Wisent, rund en paard begrazen samen Kraansvlak
Deze zomer is een familiegroep Schotse hooglanders toegevoegd aan het al door wisenten en konikpaarden begraasde duingebied Kraansvlak, onderdeel van het Nationaal Park Zuid-Kennemerland. ARK Natuurontwikkeling, PWN en Ekogrön onderzoeken hoe deze soorten grote grazers elkaar aanvullen of beconcurreren als het gaat om hun graasgedrag en gebruik van hetzelfde leefgebied. Daarbij is ook de vraag of de wisenten en Schotse hooglanders hun terreingebruik en vraatgedrag aanpassen en hoe hun onderlinge interactie is.

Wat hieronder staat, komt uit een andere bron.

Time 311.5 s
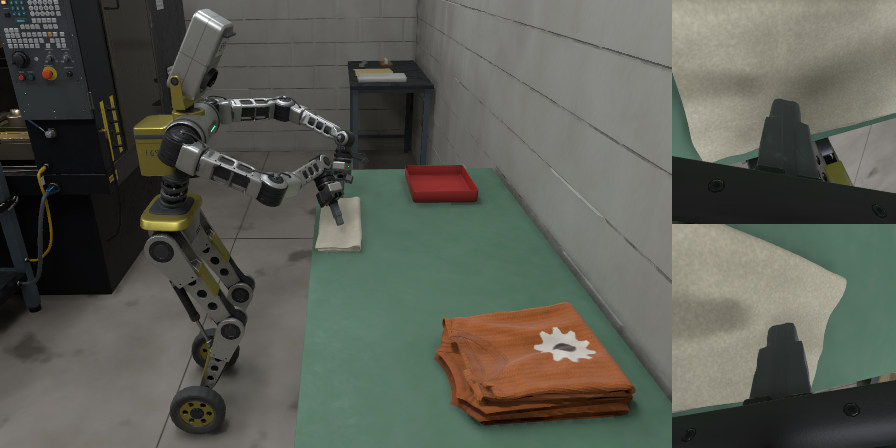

Oorspronkelijk kwamen in West-Europa tienduizenden plant- en diersoorten voor. Die variatie was voor een groot deel te danken aan begrazing door grote planteneters als herten, paarden, wisenten, runderen en hun voorlopers. Deze natuurlijke begrazing droeg bij aan de grote variatie in landschappen: graslanden, ruigtes, struwelen, bossen en alle overgangen daartussen. In het Kraansvlak worden de effecten van de verschillende manieren van vraat door meerdere soorten grote grazers onderzocht. In vroeger tijden deelden deze grazers immers ook hun leefgebied, samen met andere herbivoren zoals konijnen en reeën.

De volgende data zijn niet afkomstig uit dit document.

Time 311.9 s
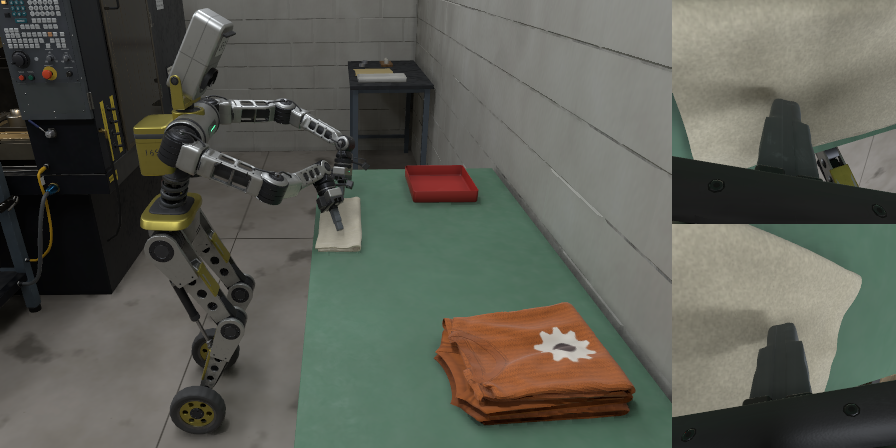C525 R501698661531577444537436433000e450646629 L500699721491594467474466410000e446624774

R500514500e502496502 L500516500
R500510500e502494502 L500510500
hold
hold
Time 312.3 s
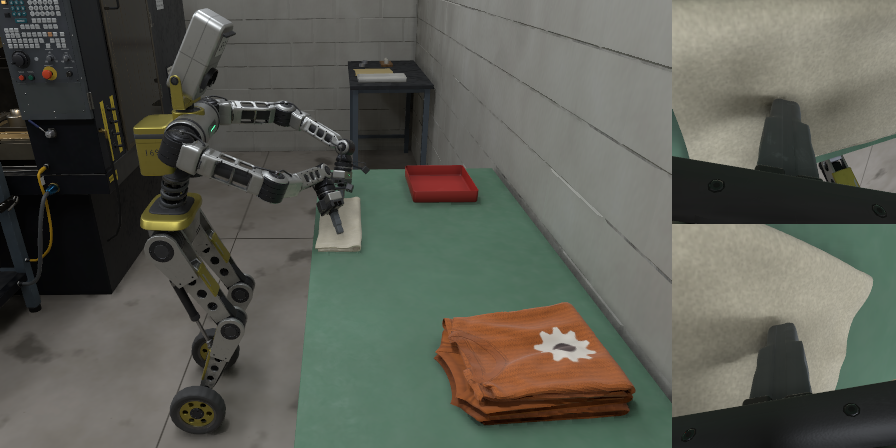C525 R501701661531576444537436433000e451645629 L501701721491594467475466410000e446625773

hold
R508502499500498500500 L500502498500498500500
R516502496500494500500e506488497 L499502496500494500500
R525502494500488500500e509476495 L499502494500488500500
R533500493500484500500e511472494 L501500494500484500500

Grote grazers samen onderzocht
Met de terugkeer van de drie soorten grote grazers in één leefgebied wordt gewerkt aan een completer ecosysteem in het Kraansvlak. Dit duingebied is het eerste in Europa waar de drie typen grazers in één gezamenlijk gebied voorkomen en waar bovendien het effect van de gezamenlijke begrazing onderzocht wordt. Naast wisenten, konikpaarden en Schotse hooglanders, leven hier ook damherten en reeën. De verschillende grazers zijn elkaar inmiddels al verschillende keren tegengekomen in het gebied. Ook de ervaringen die hierbij worden opgedaan, maken deel uit van de monitoring en het onderzoek. De wisenten vallen onder beheer van ARK, de runderen en paarden worden beheerd door Ekogrön, specialist op begrazingsgebied en partner in het project.

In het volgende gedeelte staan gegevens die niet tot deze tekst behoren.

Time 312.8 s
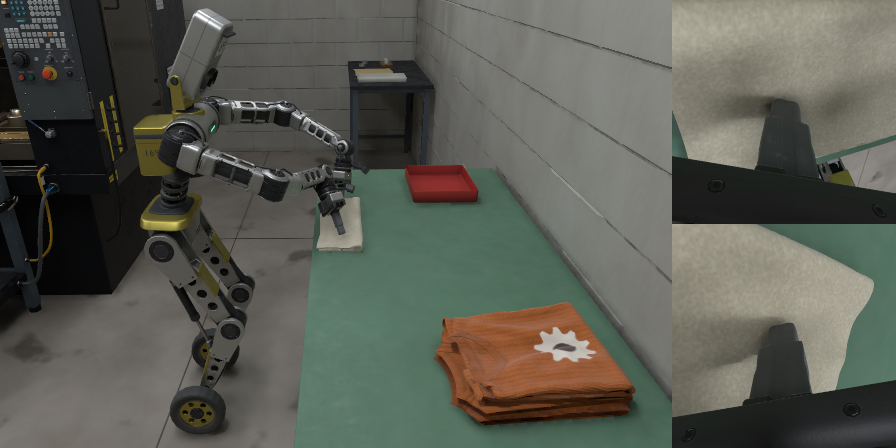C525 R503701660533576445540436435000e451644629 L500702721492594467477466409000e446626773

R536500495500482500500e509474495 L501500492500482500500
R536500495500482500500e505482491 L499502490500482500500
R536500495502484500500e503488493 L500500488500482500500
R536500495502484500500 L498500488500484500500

Sinds de komst van de wisenten in 2007, gevolgd door de koniks in 2009, wordt hun graasgedrag en gebruik in het Kraansvlak intensief gemonitord. Ook het gedrag van Schotse hooglanders in een nabijgelegen duingebied is onderzocht. De vraag is nu of en hoe het gedrag van de al eerder in de terrein aanwezige grazers met de komst van de runderen wordt beïnvloed en of deze hun gedrag aanpassen. Ervaringen die in het Kraansvlak worden opgedaan, zullen ook interessant zijn voor nationale en internationale beheerders. De uitkomst van deze gegevens zullen worden gedeeld.
Begrazing
Duizenden planten- en diersoorten zijn direct of indirect afhankelijk van grote grazers en met de natuurlijke begrazing mee geëvolueerd. Zij hebben zich aangepast aan de begrazingspatronen van de grazers, hun mest, of de grazers zelf (roofdieren, parasieten). Zo hebben ze hun natuurlijke plek in het landschap veroverd. Bij grazers is er meestal sprake van facilitatie: het graasgedrag van de ene soort pakt gunstig uit voor de andere. De ene soort schept omstandigheden die de andere juist nodig heeft. Zo kunnen runderen - die gras met hun tong afrukken - de weg banen voor paarden die korter eiwitrijker gras afbijten. Paarden effenen op hun beurt weer het pad voor andere dieren.